Droits et libertés sont protégés par la Constitution

La différence tient en un mot : les sénateurs ne parlent pas de "droit" à l'avortement, mais de "liberté". À l'origine, le texte porté par la gauche proposait d'inscrire cette phrase : "La loi garantit l'effectivité et l'égal accès au droit à l'interruption volontaire de grossesse".  Mais cette formulation aurait été rejetée, assure le sénateur LR Philippe Bas, qui parle même d'un texte "mal rédigé". Il a donc proposé une réécriture avec l'ajout à l'article 34 de la Constitution de cette formule : "La loi détermine les conditions dans lesquelles s'exerce la liberté de la femme de mettre fin à sa grossesse". 

>>> La proposition de loi constitutionnelle des députés LFI, votée en première lecture fin novembre par l'Assemblée avec le soutien de la majorité présidentielle

Pour la gauche, le terme de "droit" est plus fort que celui de liberté. D'après un constitutionnaliste interrogé, c'est plutôt vrai si l'on se place d'un point de vue idéologique, philosophique et non pas juridique. En parlant de droit il y a derrière l'idée que l'on pourrait avoir une forme de revendication. Mais d'un point de vue purement constitutionnel, les spécialistes estiment que cela ne fait en réalité par vraiment de différence, justement parce que la Constitution ne fait pas vraiment de distinction entre les notions de liberté et de droit. Les deux sont fortement protégés. L'article 61-1 de la Constitution par exemple, celui qui prévoit la possibilité de soulever une QPC (question prioritaire de constitutionnalité), dit que le Conseil constitutionnel peut être saisi si une disposition législative porte atteinte aux "droits et libertés" que la Constitution garantit.

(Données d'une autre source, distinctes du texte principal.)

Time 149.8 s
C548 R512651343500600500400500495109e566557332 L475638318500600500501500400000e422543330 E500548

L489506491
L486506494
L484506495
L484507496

Un parcours législatif loin d'être terminé

Quoiqu'il en soit, le vote du Sénat mercredi n'est qu'une étape et le chemin jusqu'à l'inscription définitive dans la Constitution est encore long. Le parcours législatif n'est pas terminé. Après avoir été adoptée par le Sénat, la proposition de loi texte va revenir à l'Assemblée nationale pour être adoptée exactement dans les mêmes termes par les députés. C'est la troisième et dernière étape de la fameuse navette parlementaire. Deuxième étape importante : comme il s'agit d'une "proposition de révision" de la Constitution, le texte devra forcément être approuvé par référendum pour être définitivement adopté.

L'autre solution, c'est que le gouvernement reprenne la main et dépose cette fois un projet de révision. Cela permettrait d'éviter le recours au référendum à condition de réunir les 3/5e des suffrages du Congrès, c'est à dire de l'Assemblée nationale et du Sénat réunis.